On appeal, the Fifth District Court of Appeals reversed, holding that the commissioners had not presented sufficient evidence to establish a direct nexus between the CORSA premiums and a highway purpose. The commissioners sought and were granted Supreme Court review of the Fifth District’s ruling.

In today’s decision reversing the court of appeals, Justice Cupp wrote: “Whether Article XII, Section 5a authorizes the expenditure of MVGT funds for the engineer’s highway department’s allocated portion of the CORSA premium is guided by our analysis in Madden (v. Bower, ... 1969).  In Madden, the issue was whether the cost of health-insurance premiums for the employees of the county engineer’s highway department could properly be paid from MVGT funds.  We determined that the highway-department employees were directly connected to a highway purpose by virtue of the work they performed.  ...  Because the work of the employees was in furtherance of the purposes for which the MVGT funds could be constitutionally expended, the health-insurance premiums could also be properly paid with the MVGT funds.”

“The operations of the engineer’s highway department have an inherent risk.  This risk cannot be separated from the highway department’s operations and is thus directly connected to a highway purpose.   The evidence establishes that the CORSA premiums recognize this risk of loss inherent in the operation, activities, and duties of the engineer that are directly connected with the construction, maintenance, and repair of the highways or the enforcement of traffic laws, in the calculation of the premium.”

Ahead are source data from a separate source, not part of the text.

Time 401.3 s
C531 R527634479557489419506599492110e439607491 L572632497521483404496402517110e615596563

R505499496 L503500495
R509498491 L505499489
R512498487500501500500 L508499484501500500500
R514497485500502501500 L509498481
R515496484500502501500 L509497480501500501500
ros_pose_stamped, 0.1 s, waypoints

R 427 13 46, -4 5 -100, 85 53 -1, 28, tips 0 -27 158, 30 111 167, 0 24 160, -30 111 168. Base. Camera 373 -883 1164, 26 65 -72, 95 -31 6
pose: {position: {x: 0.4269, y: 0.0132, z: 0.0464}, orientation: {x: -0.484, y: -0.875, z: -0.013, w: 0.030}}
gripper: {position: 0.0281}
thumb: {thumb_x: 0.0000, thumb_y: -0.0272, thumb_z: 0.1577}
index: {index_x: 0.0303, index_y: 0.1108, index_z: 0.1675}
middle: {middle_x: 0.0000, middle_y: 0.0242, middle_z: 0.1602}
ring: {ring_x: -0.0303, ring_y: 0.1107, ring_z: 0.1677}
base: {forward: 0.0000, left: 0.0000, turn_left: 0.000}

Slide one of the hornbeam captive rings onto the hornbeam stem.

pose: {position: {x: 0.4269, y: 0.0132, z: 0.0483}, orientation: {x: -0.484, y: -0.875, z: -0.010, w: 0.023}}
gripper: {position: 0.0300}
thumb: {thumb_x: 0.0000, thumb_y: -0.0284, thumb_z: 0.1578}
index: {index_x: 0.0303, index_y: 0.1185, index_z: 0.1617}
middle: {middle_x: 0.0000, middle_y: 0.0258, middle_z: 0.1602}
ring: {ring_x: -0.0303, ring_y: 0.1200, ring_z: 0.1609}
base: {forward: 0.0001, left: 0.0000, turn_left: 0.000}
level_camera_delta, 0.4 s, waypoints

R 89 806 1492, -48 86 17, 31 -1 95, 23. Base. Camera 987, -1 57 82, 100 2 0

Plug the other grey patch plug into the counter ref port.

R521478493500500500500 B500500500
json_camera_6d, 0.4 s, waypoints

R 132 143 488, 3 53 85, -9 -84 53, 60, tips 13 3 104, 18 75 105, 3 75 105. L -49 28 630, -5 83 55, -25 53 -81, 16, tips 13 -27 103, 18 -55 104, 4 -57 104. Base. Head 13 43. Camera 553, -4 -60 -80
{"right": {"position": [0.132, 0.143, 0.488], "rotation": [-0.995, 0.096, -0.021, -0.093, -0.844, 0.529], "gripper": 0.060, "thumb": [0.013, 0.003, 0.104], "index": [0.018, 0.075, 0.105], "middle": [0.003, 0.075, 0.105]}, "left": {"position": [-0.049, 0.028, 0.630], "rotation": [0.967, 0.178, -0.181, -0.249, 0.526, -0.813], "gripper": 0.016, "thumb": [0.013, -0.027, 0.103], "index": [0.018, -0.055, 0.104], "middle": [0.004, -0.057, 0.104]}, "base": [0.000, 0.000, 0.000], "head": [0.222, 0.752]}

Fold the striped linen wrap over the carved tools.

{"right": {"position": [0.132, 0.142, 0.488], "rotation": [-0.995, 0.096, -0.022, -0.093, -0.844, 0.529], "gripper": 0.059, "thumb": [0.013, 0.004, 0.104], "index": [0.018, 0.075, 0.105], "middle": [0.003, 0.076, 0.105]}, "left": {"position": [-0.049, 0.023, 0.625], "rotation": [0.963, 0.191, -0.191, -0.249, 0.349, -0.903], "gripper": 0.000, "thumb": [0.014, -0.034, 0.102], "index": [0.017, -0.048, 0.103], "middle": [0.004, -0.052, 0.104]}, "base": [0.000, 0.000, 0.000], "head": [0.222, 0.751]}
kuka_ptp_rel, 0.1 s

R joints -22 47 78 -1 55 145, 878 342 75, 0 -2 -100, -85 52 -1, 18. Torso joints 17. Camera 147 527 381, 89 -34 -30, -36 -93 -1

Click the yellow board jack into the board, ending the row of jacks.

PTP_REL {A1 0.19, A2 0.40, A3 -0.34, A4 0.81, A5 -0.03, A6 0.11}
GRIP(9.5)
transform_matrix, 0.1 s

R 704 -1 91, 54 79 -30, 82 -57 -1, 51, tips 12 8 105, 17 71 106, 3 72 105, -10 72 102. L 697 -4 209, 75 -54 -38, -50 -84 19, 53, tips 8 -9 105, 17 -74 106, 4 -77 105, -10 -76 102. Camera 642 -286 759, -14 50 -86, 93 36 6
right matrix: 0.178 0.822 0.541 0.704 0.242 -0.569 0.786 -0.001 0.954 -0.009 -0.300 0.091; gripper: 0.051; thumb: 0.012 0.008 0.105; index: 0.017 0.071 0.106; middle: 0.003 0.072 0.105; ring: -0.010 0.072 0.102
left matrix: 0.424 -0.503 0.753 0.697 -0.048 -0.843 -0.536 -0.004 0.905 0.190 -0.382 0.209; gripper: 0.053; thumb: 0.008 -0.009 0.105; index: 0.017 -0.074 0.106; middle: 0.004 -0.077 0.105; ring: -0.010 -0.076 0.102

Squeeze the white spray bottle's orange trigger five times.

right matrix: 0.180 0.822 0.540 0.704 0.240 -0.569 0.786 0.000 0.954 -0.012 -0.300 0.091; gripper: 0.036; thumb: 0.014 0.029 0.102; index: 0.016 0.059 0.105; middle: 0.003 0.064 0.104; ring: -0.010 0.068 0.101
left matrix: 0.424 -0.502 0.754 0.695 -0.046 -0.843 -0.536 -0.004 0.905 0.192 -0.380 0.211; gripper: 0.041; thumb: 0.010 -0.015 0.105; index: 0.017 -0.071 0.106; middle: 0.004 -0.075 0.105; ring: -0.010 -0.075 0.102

“(J)ust as the health-insurance premiums provided coverage to the employees whose jobs were directly connected to a highway purpose, the CORSA premiums similarly provide coverage for the inherent risk directly connected to the construction, maintenance, and repair of the highways or the enforcement of traffic laws. ... Moreover, the manner in which a county decides to ameliorate that risk, whether by being self-insured, purchasing its own insurance policy, or joining the CORSA risk pool, does not alter the directness of the connection.  Rather, it merely represents a level of risk of financial exposure that the commissioners are willing to have their county assume.”

“In Madden, we approved proportionality as an acceptable method to determine how much of the county employees’ group health-insurance premium could be attributed to the highway department’s employees. ... In the case now before us, the evidence demonstrated that the formula developed at the direction of the CORSA actuary used proportionality to calculate the premiums attributable to the engineer’s highway department.  Accordingly, the commissioners used the same mechanism we approved in Madden to calculate the engineer’s allocated portion. ... The engineer’s nonhighway operations, such as the map department and work performed by the engineer related to county sewers, were not included in the calculations.”

“We conclude that Article XII, Section 5a of the Ohio Constitution authorizes the use of MVGT funds to pay a county’s cost of participating in a joint self-insurance pool attributable to covering the risk of liability and loss resulting from the operations of a county engineer’s highway department.”

Please note: Opinion summaries are prepared by the Office of Public Information for the general public and news media. Opinion summaries are not prepared for every opinion, but only for noteworthy cases. Opinion summaries are not to be considered as official headnotes or syllabi of court opinions. The full text of this and other court opinions are available online.

2011-0859. Stockberger v. Henry, Slip Opinion No. 2012-Ohio-5392.
Knox App. No. 10CA000018, 196 Ohio App.3d 153, 2011-Ohio-1710.  Judgment reversed and cause remanded.
O’Connor, C.J., and Pfeifer, Lundberg Stratton, O’Donnell, Lanzinger, Cupp, and McGee Brown, JJ., concur.